- Saraswati Vihar Location in Delhi, India
- Coordinates: 28°41′48″N 77°07′38″E﻿ / ﻿28.6966°N 77.1271°E
- Country: India
- State: Delhi
- District: North West Delhi

Government
- • Body: Municipal Corporation Of Delhi

Languages
- • Official: Hindi, English
- Time zone: UTC+5:30 (IST)
- Lok Sabha constituency: chandni chowk
- Vidhan Sabha constituency: Shakur basti
- Civic agency: Municipal Corporation Of Delhi

= Saraswati Vihar =

Saraswati Vihar is an upscale residential area in North West Delhi in Pitampura. Saraswati Vihar is also one of the three administrative divisions of the North West Delhi district.

==Etymology==
Saraswati is the Hindu goddess of learning and knowledge. Vihar is the Sanskrit word for dwelling. "Saraswati Vihar" literally means Saraswati's abode. This residential neighbourhood was created as a group housing society of school teachers in the 1970s. Teachers are the repository of knowledge and sources of learning. Hence the name.

==History ==
Govt notified agricultural land of various villages such as Madi Pur, Shakur Pur, Mangol Pur Kalan, Pitampura etc in 1961 and acquired on different dates. Govt( Delhi Administration) allotted some of the land of village Salim Pur Mazra Madi Pur ( Be Chirag Mauza ) to the government teachers'cooprative house building society. The land was far away from Delhi city as it existed then and initially rural area The area was developed and construction of houses by members of society was started before 1975.

The layout of the entire housing society was well-designed with green parks, open spaces, schools, sweet shop and commercial centre. The teachers built their houses on the plots of land leased to them, generally by taking loans from the government or banks. By 1982, a healthy percentage of residents started settling in. During those days, there was a scarcity of water and people used to get water from the nearby Rani Bagh market.

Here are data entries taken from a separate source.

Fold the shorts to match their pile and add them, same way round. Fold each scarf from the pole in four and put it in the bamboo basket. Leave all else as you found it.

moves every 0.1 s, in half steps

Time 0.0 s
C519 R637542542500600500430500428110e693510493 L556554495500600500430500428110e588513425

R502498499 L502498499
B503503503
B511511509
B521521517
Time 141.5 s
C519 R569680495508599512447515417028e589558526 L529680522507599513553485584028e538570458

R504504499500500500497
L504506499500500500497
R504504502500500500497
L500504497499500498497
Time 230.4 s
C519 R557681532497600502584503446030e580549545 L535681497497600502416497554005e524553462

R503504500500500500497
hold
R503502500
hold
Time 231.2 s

Later the lease was converted into ownership. The plot sizes were about 140 to 330 square metres. Some next-generation heirs of the teachers have sold the houses as the prices have increased about five thousand times. For example, a 200 square metre plot of land originally purchased in 1975 for about Rs.16,000 now sells for about Rs.100 to 120 million. Originally only two storeys were allowed to be built on about two-thirds area of the plot. Now five floors can be built on about 90% area of the plot. Real estate prices have skyrocketed over the years due to this and other reasons.

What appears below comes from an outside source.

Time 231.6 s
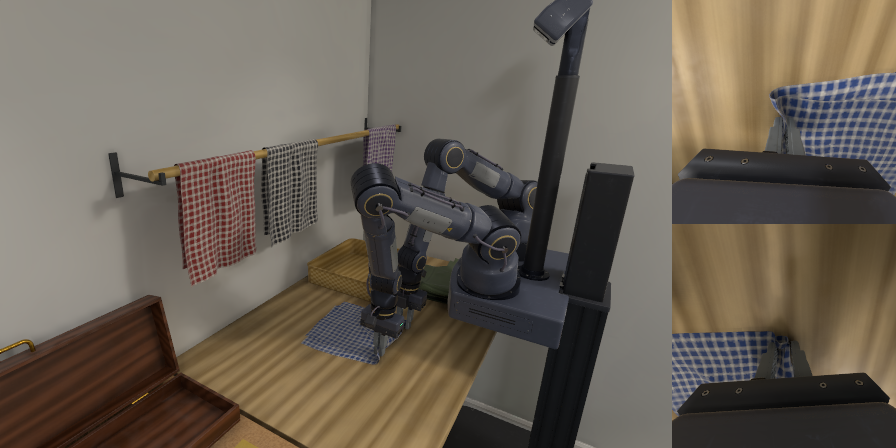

Some persons who were not teachers or are not heirs of teachers have purchased some houses or floors here and live here. The number of original allottees selling off their land or getting their houses redeveloped by real estate builders in exchange for newly built floors and some cash is increasing.

==Overview==
Saraswati Vihar has 1,095 houses ranging from 140 m2 to 330 m2. They have been divided into five blocks from A to E. Each block has a dedicated and well maintained lush green park. A green belt spanning over 1.5 km goes through Saraswati Vihar which make it one of the posh colonies of Delhi. The area has a dedicated electricity supply facility situated in D Block, a bus station situated in C Block and a police post in A Block. Surprisingly, Rani Bagh Police Station is located in Saraswati Vihar but in a nearby area of Rani Bagh.

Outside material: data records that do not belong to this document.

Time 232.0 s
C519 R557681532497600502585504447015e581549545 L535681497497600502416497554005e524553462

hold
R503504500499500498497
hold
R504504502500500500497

Saraswati Vihar has a library, medical facilities, post office, banks, shops, health clubs and schools. Saraswati Vihar has one government primary school and two government senior secondary schools. It has three markets (one each in A, C and E blocks). This locality has a clean and green environment and a lot of open spaces. Most of the residents are learned people. Roads and parks are well maintained.

== Accessibility ==
Saraswati Vihar is adjacent to the outer ring road from Deepali Chowk to Madhuban Chowk with Rohini on the other side of the outer ring road. Pitampura and Kohat Enclave Metro Station of the Delhi Metro are nearby.